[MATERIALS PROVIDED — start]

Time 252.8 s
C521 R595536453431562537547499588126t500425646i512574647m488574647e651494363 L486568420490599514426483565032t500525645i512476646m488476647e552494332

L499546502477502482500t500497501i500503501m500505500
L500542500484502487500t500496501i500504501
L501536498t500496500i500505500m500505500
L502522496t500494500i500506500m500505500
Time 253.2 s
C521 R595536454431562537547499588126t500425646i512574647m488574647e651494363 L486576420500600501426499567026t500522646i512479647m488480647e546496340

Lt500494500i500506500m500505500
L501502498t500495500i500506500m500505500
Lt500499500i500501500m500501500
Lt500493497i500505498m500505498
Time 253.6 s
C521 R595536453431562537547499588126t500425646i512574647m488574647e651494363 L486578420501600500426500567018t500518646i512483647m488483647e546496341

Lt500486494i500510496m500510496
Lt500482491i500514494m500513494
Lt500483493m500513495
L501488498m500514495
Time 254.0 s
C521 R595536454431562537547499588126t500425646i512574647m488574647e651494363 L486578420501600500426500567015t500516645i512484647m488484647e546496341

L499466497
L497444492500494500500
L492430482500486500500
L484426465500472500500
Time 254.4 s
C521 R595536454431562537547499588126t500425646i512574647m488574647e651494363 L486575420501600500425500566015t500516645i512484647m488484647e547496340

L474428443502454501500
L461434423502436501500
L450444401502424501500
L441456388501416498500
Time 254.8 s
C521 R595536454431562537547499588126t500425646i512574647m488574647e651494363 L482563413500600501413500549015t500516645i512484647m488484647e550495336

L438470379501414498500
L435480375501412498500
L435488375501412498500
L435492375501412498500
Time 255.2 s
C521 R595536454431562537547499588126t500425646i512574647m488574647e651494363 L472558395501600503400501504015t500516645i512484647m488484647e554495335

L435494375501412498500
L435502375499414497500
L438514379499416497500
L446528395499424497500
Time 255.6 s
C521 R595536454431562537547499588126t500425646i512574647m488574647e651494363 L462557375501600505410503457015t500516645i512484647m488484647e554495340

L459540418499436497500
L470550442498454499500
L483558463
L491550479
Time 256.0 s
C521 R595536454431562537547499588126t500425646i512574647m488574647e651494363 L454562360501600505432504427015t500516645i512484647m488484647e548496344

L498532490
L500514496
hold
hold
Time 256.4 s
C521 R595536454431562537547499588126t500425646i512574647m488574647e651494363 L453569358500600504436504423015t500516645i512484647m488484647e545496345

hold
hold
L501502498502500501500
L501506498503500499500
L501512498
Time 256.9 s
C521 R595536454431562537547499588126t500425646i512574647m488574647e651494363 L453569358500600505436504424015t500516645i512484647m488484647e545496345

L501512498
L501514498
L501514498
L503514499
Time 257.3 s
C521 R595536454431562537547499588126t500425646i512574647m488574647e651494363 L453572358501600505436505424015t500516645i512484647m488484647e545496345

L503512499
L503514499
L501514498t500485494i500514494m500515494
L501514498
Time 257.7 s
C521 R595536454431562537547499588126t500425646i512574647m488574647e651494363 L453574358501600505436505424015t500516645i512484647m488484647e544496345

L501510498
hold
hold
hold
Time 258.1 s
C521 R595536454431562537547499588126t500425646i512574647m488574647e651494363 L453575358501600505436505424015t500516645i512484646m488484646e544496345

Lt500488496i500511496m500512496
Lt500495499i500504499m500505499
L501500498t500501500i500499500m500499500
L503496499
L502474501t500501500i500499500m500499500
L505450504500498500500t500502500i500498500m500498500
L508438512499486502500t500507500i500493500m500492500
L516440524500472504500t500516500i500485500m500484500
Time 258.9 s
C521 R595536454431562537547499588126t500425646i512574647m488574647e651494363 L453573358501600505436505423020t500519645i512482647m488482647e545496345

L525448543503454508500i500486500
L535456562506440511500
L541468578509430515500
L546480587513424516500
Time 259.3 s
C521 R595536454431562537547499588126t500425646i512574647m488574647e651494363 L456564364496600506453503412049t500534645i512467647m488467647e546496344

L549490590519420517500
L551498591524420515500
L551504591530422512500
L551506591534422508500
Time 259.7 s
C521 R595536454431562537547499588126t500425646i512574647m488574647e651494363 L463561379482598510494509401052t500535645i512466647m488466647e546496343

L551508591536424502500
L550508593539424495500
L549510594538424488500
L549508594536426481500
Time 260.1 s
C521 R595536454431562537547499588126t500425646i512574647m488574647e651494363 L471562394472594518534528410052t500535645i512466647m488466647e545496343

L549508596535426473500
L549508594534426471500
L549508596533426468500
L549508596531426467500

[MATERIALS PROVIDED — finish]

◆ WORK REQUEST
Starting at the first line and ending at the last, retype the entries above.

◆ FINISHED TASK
Time 252.8 s
C521 R595536453431562537547499588126t500425646i512574647m488574647e651494363 L486568420490599514426483565032t500525645i512476646m488476647e552494332

L499546502477502482500t500497501i500503501m500505500
L500542500484502487500t500496501i500504501
L501536498t500496500i500505500m500505500
L502522496t500494500i500506500m500505500
Time 253.2 s
C521 R595536454431562537547499588126t500425646i512574647m488574647e651494363 L486576420500600501426499567026t500522646i512479647m488480647e546496340

Lt500494500i500506500m500505500
L501502498t500495500i500506500m500505500
Lt500499500i500501500m500501500
Lt500493497i500505498m500505498
Time 253.6 s
C521 R595536453431562537547499588126t500425646i512574647m488574647e651494363 L486578420501600500426500567018t500518646i512483647m488483647e546496341

Lt500486494i500510496m500510496
Lt500482491i500514494m500513494
Lt500483493m500513495
L501488498m500514495
Time 254.0 s
C521 R595536454431562537547499588126t500425646i512574647m488574647e651494363 L486578420501600500426500567015t500516645i512484647m488484647e546496341

L499466497
L497444492500494500500
L492430482500486500500
L484426465500472500500
Time 254.4 s
C521 R595536454431562537547499588126t500425646i512574647m488574647e651494363 L486575420501600500425500566015t500516645i512484647m488484647e547496340

L474428443502454501500
L461434423502436501500
L450444401502424501500
L441456388501416498500
Time 254.8 s
C521 R595536454431562537547499588126t500425646i512574647m488574647e651494363 L482563413500600501413500549015t500516645i512484647m488484647e550495336

L438470379501414498500
L435480375501412498500
L435488375501412498500
L435492375501412498500
Time 255.2 s
C521 R595536454431562537547499588126t500425646i512574647m488574647e651494363 L472558395501600503400501504015t500516645i512484647m488484647e554495335

L435494375501412498500
L435502375499414497500
L438514379499416497500
L446528395499424497500
Time 255.6 s
C521 R595536454431562537547499588126t500425646i512574647m488574647e651494363 L462557375501600505410503457015t500516645i512484647m488484647e554495340

L459540418499436497500
L470550442498454499500
L483558463
L491550479
Time 256.0 s
C521 R595536454431562537547499588126t500425646i512574647m488574647e651494363 L454562360501600505432504427015t500516645i512484647m488484647e548496344

L498532490
L500514496
hold
hold
Time 256.4 s
C521 R595536454431562537547499588126t500425646i512574647m488574647e651494363 L453569358500600504436504423015t500516645i512484647m488484647e545496345

hold
hold
L501502498502500501500
L501506498503500499500
L501512498
Time 256.9 s
C521 R595536454431562537547499588126t500425646i512574647m488574647e651494363 L453569358500600505436504424015t500516645i512484647m488484647e545496345

L501512498
L501514498
L501514498
L503514499
Time 257.3 s
C521 R595536454431562537547499588126t500425646i512574647m488574647e651494363 L453572358501600505436505424015t500516645i512484647m488484647e545496345

L503512499
L503514499
L501514498t500485494i500514494m500515494
L501514498
Time 257.7 s
C521 R595536454431562537547499588126t500425646i512574647m488574647e651494363 L453574358501600505436505424015t500516645i512484647m488484647e544496345

L501510498
hold
hold
hold
Time 258.1 s
C521 R595536454431562537547499588126t500425646i512574647m488574647e651494363 L453575358501600505436505424015t500516645i512484646m488484646e544496345

Lt500488496i500511496m500512496
Lt500495499i500504499m500505499
L501500498t500501500i500499500m500499500
L503496499
L502474501t500501500i500499500m500499500
L505450504500498500500t500502500i500498500m500498500
L508438512499486502500t500507500i500493500m500492500
L516440524500472504500t500516500i500485500m500484500
Time 258.9 s
C521 R595536454431562537547499588126t500425646i512574647m488574647e651494363 L453573358501600505436505423020t500519645i512482647m488482647e545496345

L525448543503454508500i500486500
L535456562506440511500
L541468578509430515500
L546480587513424516500
Time 259.3 s
C521 R595536454431562537547499588126t500425646i512574647m488574647e651494363 L456564364496600506453503412049t500534645i512467647m488467647e546496344

L549490590519420517500
L551498591524420515500
L551504591530422512500
L551506591534422508500
Time 259.7 s
C521 R595536454431562537547499588126t500425646i512574647m488574647e651494363 L463561379482598510494509401052t500535645i512466647m488466647e546496343

L551508591536424502500
L550508593539424495500
L549510594538424488500
L549508594536426481500
Time 260.1 s
C521 R595536454431562537547499588126t500425646i512574647m488574647e651494363 L471562394472594518534528410052t500535645i512466647m488466647e545496343

L549508596535426473500
L549508594534426471500
L549508596533426468500
L549508596531426467500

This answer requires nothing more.